On board the Albatross, they are greeted by Captain Caleb and meet his mate Jasper, and the other whale watch guests. The guests are Mrs. Clarissa Maxwell and her nephew Anthony, who seems to like gambling; a man named Oliver Morley, who likes stamps; a college student called Carlos de Christopher; and a marine biologist, Dr. Susan Peck.
Meg asks Captain Caleb about his treasure hunting, and he shows everyone an old map that’s been in his family for many years. The sailor who gave it to them also gave them a whale’s tooth with a scrimshaw carving of a whale on it. It’s supposed to help explain where the treasure is hidden. Some of the members of the expedition debate about how much money the treasure of the map would be worth, but Dr. Peck is completely opposed to treasure hunting because it’s disruptive to the environment.
The group enjoys watching the whales, although Meg’s grandfather has to go lie down for a while because he’s seasick, and lazy Jasper spends his time reading comic books in the lifeboat. When they encounter a storm, and everyone goes into the cabin to get out of the rain, they discover that the map is missing!

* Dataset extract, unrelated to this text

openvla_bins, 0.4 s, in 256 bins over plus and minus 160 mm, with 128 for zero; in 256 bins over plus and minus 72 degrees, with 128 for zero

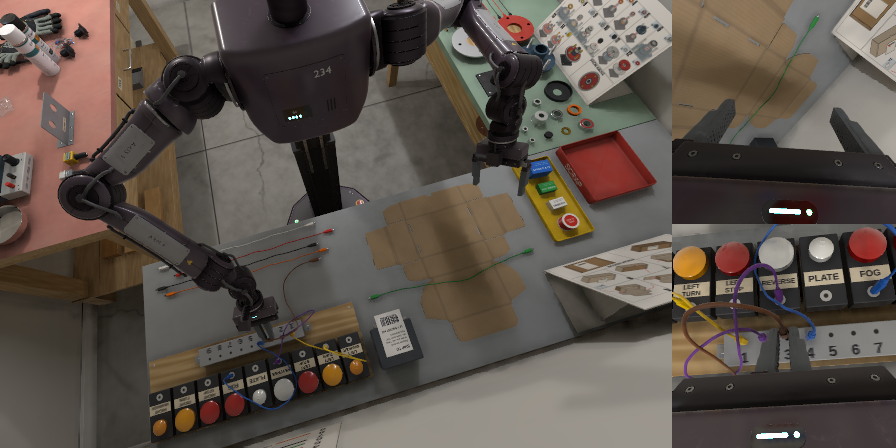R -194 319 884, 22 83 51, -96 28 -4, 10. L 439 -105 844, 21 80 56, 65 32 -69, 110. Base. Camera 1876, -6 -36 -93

Who could have taken it? Various members of the whale watch have talked about their need for money, and Dr. Peck said that she thought the map should be destroyed to prevent damage to the environment. Meg goes over the pictures she’s take to find the thief!
The book is available to borrow and read for free online through Internet Archive (multiple copies).
My Reaction
I like the Meg Mackintosh books because it’s fun to solve the mystery along with the heroine. Like other books in the series, readers are supposed to use the story and the clues in the pictures to solve the mystery. At various points in the story, the story pauses for readers to figure out something about what’s happening, and these are good points for readers to check that they’re on track and to review the information they know so far. The story isn’t very long, but there are multiple points for readers to figure out something about what’s going on.

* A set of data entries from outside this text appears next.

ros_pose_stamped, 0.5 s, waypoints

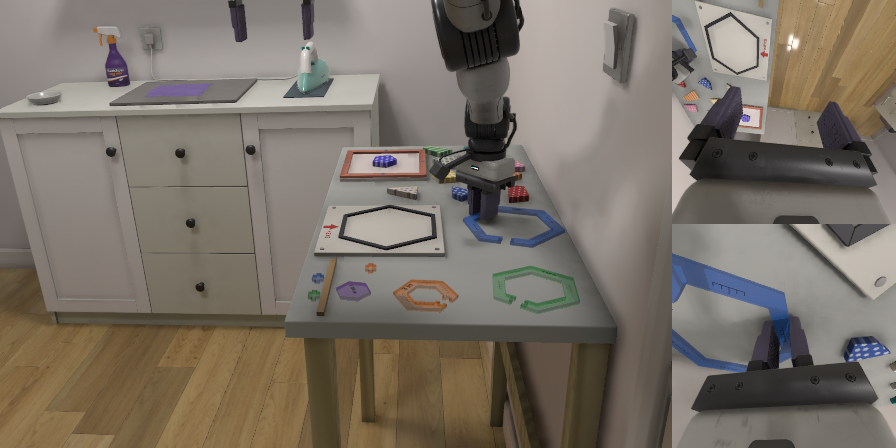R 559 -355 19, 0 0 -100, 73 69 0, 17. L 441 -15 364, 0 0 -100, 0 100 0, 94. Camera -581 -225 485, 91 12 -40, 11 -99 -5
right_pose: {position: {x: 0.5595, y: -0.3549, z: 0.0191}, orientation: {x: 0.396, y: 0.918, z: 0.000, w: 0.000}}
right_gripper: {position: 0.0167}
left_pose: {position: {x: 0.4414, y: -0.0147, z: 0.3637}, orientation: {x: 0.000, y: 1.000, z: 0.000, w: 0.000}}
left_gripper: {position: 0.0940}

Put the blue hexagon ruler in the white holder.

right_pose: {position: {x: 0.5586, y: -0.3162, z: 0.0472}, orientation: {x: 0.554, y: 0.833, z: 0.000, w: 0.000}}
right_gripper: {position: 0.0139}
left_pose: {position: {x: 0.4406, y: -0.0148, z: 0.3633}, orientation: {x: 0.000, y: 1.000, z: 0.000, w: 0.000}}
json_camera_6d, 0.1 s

I did figure out the answer to this one very quickly. It’s partly because I’m an adult and this is aimed at children, but more importantly, I’ve seen the movie Charade with Audrey Hepburn, which used a similar plot device. The story did a good job of making all the suspects look like they had a motive, but when you figure out what the thief’s real goal was, there’s only one person who qualifies. Kids in early elementary school would probably find the mystery more challenging.
Meg Mackintosh and The Mystery at Camp Creepy by Lucinda Landon, 1987.
Meg Mackintosh is at a summer camp in Maine! The camp is called Camp Crescent, but it soon gets the name Camp Creepy because there’s a ghost story about the camp. The story says that an old man named Stuart once lived in the building that the camp uses for a boathouse and that he still haunts the camp. When people start hearing strange noises at night, the campers start thinking maybe the ghost story is true.
To celebrate the Fourth of July, the camp decides to hold a treasure hunt with puzzles for the campers to solve. Everyone is excited about the treasure hunt, but Meg is especially excited because she’s solved treasure hunts before. However, in her excitement to start the treasure hunt, she accidentally drops the first clue on the camp fire, and much of it burns.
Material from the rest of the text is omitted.